“Suara Profetis” Butet, Dimana Suara Gereja?

Keputusan Mahkamah Konstitusi perkara 90 yang dianggap penuh manipulasi akhirnya menjadi buah mulut dan kegelisahan batin rakyat Indonesia.  Bukan hanya para influencer, atau netizen, ratusan aktifis, dan senior budayawan seakan dipaksa “turun gunung” untuk menyuarakan “suara profetis” kepada Jokowi.

Salah satu tokoh budayawan adalah Butet Kartaredjasa yang surat pribadinya ke Jokowi menjadi viral (baca). Surat Butet terasa sangat klop dengan suara kebatinan orang-orang di warung-warung, hik-hik, sampai pebisnis dan elit-elit bangsa dari lintas partai, dan elektoral.  Terlihat keviralan surat Butet telah mampu menggerakan sel-sel tidur Silent Majority para penjaga NKRI.

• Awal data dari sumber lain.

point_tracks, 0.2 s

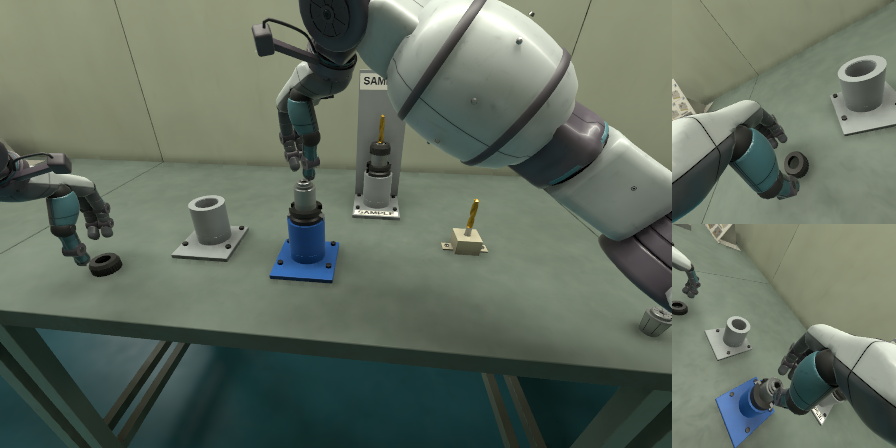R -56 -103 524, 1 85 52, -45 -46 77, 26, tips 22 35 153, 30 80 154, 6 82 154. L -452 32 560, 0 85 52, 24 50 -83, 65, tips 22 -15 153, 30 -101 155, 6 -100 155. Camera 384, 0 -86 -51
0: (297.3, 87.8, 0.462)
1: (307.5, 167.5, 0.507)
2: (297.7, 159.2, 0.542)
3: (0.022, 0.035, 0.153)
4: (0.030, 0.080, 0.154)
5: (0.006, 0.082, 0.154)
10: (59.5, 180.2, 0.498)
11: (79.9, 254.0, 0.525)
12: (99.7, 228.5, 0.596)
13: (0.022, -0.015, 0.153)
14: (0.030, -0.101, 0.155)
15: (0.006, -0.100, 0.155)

Meskipun Goenawan Muhammad menuliskan surat keprihatinan yang senada (baca), surat Butet terasa lebih powerful, karena Butet lebih jauh dari politik praktis.  Berbeda dengan GM yang sangat dekat dengan Tempo Group dan politik praktis terutama di masa lalu.  Hal ini memperlihatkan bahwa rakyat biasa yang tanpa kekuatan politik, jabatan, atau uang, masih bisa berfungsi dengan baik untuk menjaga NKRI.  Sebuah contoh yang baik apa yang disebuth menjadi Garam dan Terang bagi Gereja Tuhan.

Surat Butet ini seharusnya membuat Gereja Tuhan di Indonesia menyadari, betapa “bisu” dan apatisnya Gereja dengan politik.  Bahkan terkesan ketakutkan untuk menyatakan pendapatnya diruang-ruang publik, dengan alasan “Gereja tidak berpolitik”.   Padahal, Gereja Tuhan atau Eklesia adalah institusi utama Kerajaan Surga untuk menjadi suaraNya- THE VOICE.

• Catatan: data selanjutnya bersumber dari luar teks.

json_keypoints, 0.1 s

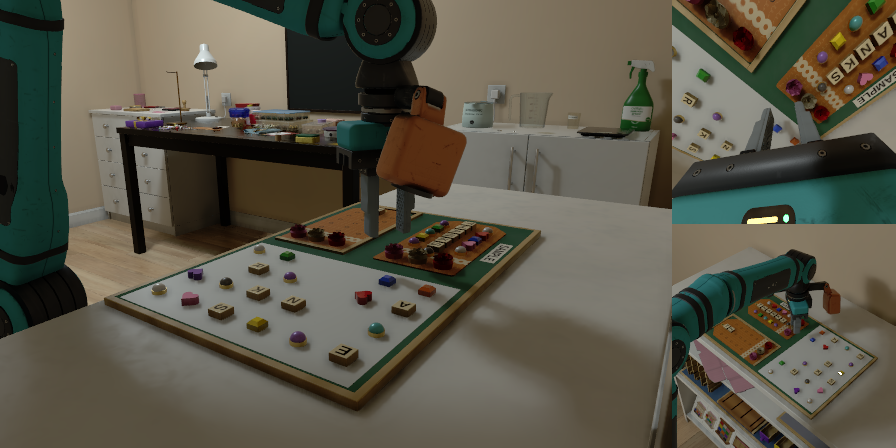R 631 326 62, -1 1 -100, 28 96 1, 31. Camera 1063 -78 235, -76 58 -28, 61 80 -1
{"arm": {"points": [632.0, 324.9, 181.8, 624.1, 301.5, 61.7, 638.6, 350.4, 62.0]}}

Bukannya menjadi Voice, suara-suara kekristenan terlihat “pating clebung” , atau menjadi suara kegaduhan, THE NOISE.  Bak relawan-relawan gadungan yang haus logistik, oknum-oknum yang mengaku kristen, atau minimal bernama kristen justu ikut bermain demi mamon.  Sangat memprihatinkan.

Scholar, ahli teologi, STT-STT terasa sangat senyap dan acuh dengan kondisi yang ada.  Sehingga suara-suara di ruang publik diisi dari kelompok-kelompok lain, dimana suara GerejaNya? Dimana TubuhNya? Bukankah kita adalah bagian dari solusi dimana kita dibuang? Pertanyaan-pertanyaan retoris ini muncul akibat kegelisahan yang tidak tersalurkan dengan baik.

Sudah waktunya, para pemimpin dan pemikir Kristen untuk duduk bersama dan merumuskan kembali peran Gereja untuk memuridkan bangsa (Discipling Nation) seperti dalam Amanat Agung Mat 28.  Bukan hanya memuridkan pribadi, tetapi memuridkan sebuah bangsa.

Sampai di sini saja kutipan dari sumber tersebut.